When generating programs, follow these educational guidelines:

1. **Progressive Complexity**: Start simple and add features incrementally
2. **Clear Comments**: Explain what each section does for learning purposes
3. **Consistent Naming**: Use descriptive variable names (e.g., `counter`, `delay`, `color`)
4. **Visible Feedback**: Use print statements to show what's happening
5. **Adjustable Parameters**: Use constants for delays and other values so students can experiment

## Best Practices

1. **Always call `strip.write()`** after modifying pixels to display changes
2. **Use modulo for wrapping**: `counter % config.NUMBER_PIXELS` to loop animations
3. **Debounce buttons**: Check that at least 200ms has passed between button presses
4. **Import config**: Always use `import config` and reference `config.NEOPIXEL_PIN`, etc.
5. **Add delays**: Include appropriate `sleep()` calls to control animation speed
6. **Clear pixels**: Turn off pixels when moving animations to prevent trails
7. **Test boundary conditions**: Ensure animations work correctly at pixel 0 and the last pixel

## When to Use This Skill

Use this skill when:
- Creating LED animation programs for Raspberry Pi Pico
- Working with NeoPixel/WS2812B addressable LED strips
- Building educational examples for the Moving Rainbow project
- Implementing button-controlled LED effects
- Generating MicroPython code for LED strip projects

## Output Format

Generated programs should:
- Be complete, runnable MicroPython code
- Include necessary imports
- Use the config module for hardware settings
- Include helpful comments
- Follow the established code patterns
- Be educational and easy to understand

Overview

This skill generates complete, runnable MicroPython programs for the Moving Rainbow LED strip project on a Raspberry Pi Pico. It produces clear, educational code that uses a config module for hardware settings, includes button controls, and demonstrates common NeoPixel animations and interaction patterns. Programs are structured for progressive learning and easy modification.

How this skill works

The generator outputs MicroPython files that import machine, neopixel, utime, and a config module. It initializes the NeoPixel strip using config values, provides reusable functions (wheel, erase, move_dot, color_wipe, rainbow_cycle, comet_tail, etc.), and builds a main loop with optional button-driven mode switching and debouncing.
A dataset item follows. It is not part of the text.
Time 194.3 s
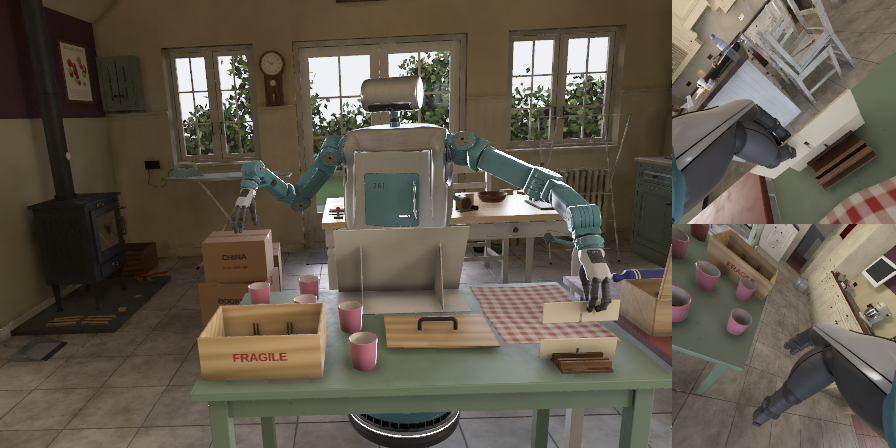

Comments, constants, and print statements are included so students can follow and tweak behavior.

When to use it

  • You need a ready-to-run MicroPython example for a Pico + NeoPixel strip.
  • You want multiple animation modes switchable with physical buttons.
  • You are teaching or learning addressable LED programming and need clear examples.
  • You want a template that follows best practices (debounce, modulo wrapping, strip.write()).
  • You need randomized or procedural color effects for experimentation.

Best practices

  • Import and use the config module for pin and pixel count values.
  • Always call strip.write() after modifying pixel values.
  • Use modulo arithmetic for positions to wrap cleanly around the strip.
  • Debounce button events by requiring at least 200ms between presses.
  • Keep delays and parameters as constants so students can easily tweak speed.

Example use cases

  • Generate a simple moving dot program that teaches indexing and timing.
  • Create a multi-mode demo with moving rainbow, color wipe, and comet tail selectable by buttons.
  • Produce a rainbow cycle example using a color wheel function for smooth transitions.
  • Build a random-color learning sketch that demonstrates urandom and pixel addressing.
  • Provide a classroom starter file with comments and adjustable delay constants.

FAQ

Can I change the NeoPixel data pin or number of pixels?

Yes. Update the values in the config.py file and the generated program will use them automatically.

How are button presses handled to avoid bouncing?

Generated handlers implement a 200ms debounce using ticks_ms() and ignore events that occur sooner.